Когда мы подъехали к школьным воротам, дед смотрел на других детей, родителей и учителей так, будто они были япошками. Глаза у него выпучились, он постоянно оглядывался через плечо и по сторонам.
— Можешь идти, — произнес он.
Я вылезла из машины, но не стала ждать Майкла у ворот, как в другие дни. Я взяла из ящика бутылку молока и пошла к беседкам, опустив взгляд. Дойдя до беседок, я села на бетон, держа в руках молоко.
Я наблюдала со стороны, как все больше детей за ходит в школу, и вскоре увидела, как в мою сторону идут Доун и Норина с бутылками молока в руках. Что им нужно? Мы ведь больше не дружили. Когда они подошли ближе, Доун сказала:
— Мы искали тебя, Джастин. Что ты здесь делаешь?
Я пожала плечами.
— Ненавижу это место, — заявила Норина. — Тут мальчики писают возле стены. — Поморщившись, она помахала ладонью перед моим носом. — Привет, Джасси!

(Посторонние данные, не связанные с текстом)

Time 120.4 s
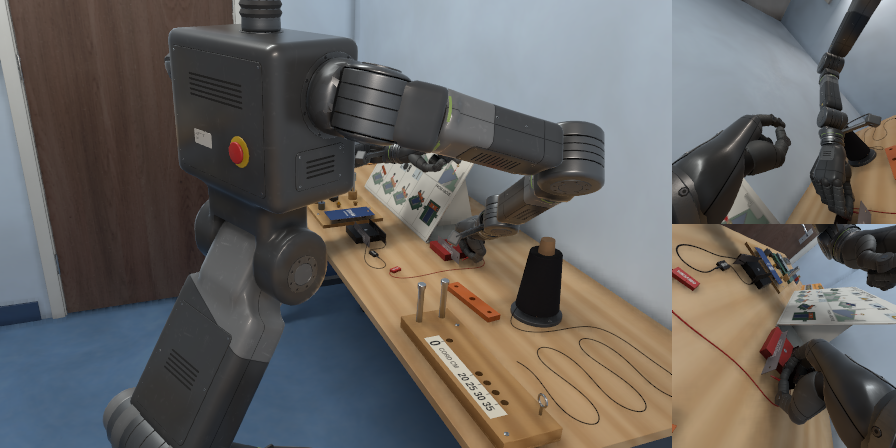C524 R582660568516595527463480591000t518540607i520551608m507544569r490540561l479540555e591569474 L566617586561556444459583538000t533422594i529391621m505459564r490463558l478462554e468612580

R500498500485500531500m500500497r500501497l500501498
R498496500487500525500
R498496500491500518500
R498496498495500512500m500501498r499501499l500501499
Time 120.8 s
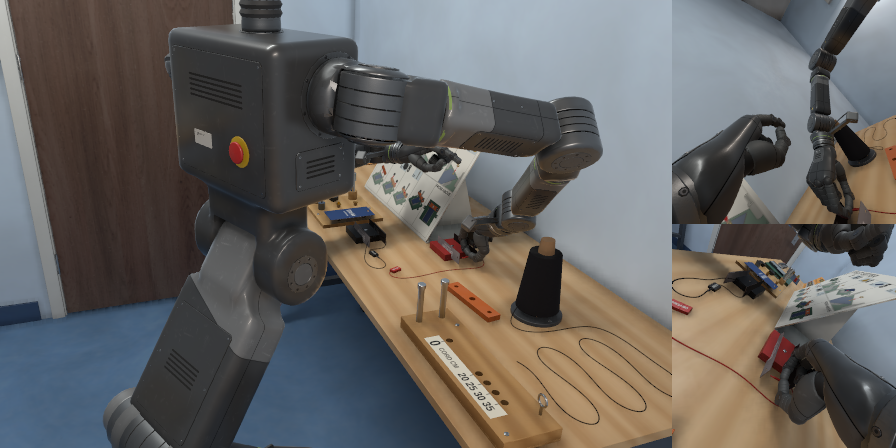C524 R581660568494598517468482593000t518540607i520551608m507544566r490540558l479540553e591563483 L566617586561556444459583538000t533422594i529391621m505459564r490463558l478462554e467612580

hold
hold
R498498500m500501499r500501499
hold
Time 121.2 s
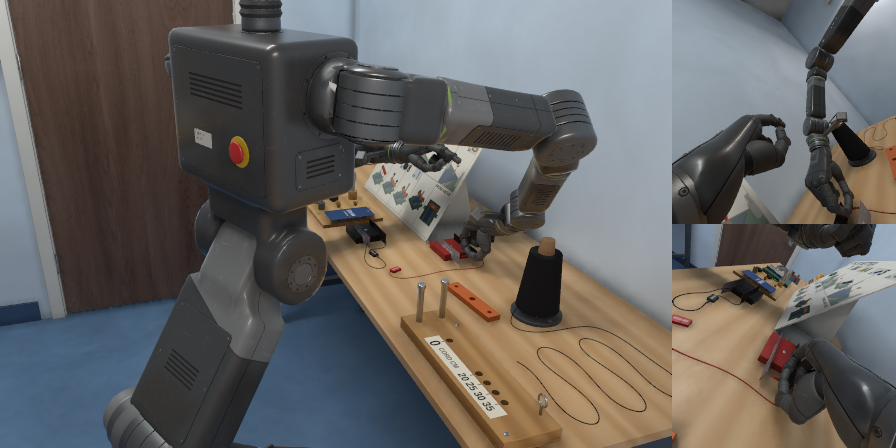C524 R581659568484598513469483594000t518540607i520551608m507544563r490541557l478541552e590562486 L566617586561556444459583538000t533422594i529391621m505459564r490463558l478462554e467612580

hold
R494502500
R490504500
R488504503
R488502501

Я уставилась себе под ноги.
— Как прошли выходные?
— Чем занималась? — Норина улыбнулась.
— Чем-нибудь интересным? — спросила Доун.
На недолгое время повисла тишина.
— Ну хоть чем-нибудь? — Норина подняла брови.
Бутылка в руках казалась мне очень мокрой, будто молоко просачивалось сквозь стекло.
— Может быть, произошло что-нибудь особенное? — спросила Доун.
Норина перекинула волосы за плечо.
— Да. Что-нибудь особенное?
Я не отвечала.
— Просто мы тут слышали кое-что…
Я подняла взгляд.
— Что?
— Мы слышали, что твой папа, возможно…
— Что?
Норина посмотрела на Доун.
— Что натворил твой папа, Джасси? — Доун потянула за крышку своей бутылки с молоком и отпила глоток. — Мы слышали, что он что-то натворил. Ты знаешь что?
— Я не знаю. Ничего.
— Ничего? — Норина шагнула ближе.
— Не знаю. Да, ничего.
— А мы слышали другое, — заметила Доун.
— Мы слышали, что Стейси нашли в корыте для скота, — сказала Норина.
Снова повисла тишина. Меня замутило.
— Ага, она чуть не захлебнулась. Голова у нее была в корыте, — продолжила Норина.
Земля закачалась и приблизилась к лицу. Я прислонилась к стене беседки.
— Если бы дядя не приехал, чтобы посмотреть на ее краны, — сказала Доун, вытирая молоко с губ, — она бы умерла. Вот что мы слышали.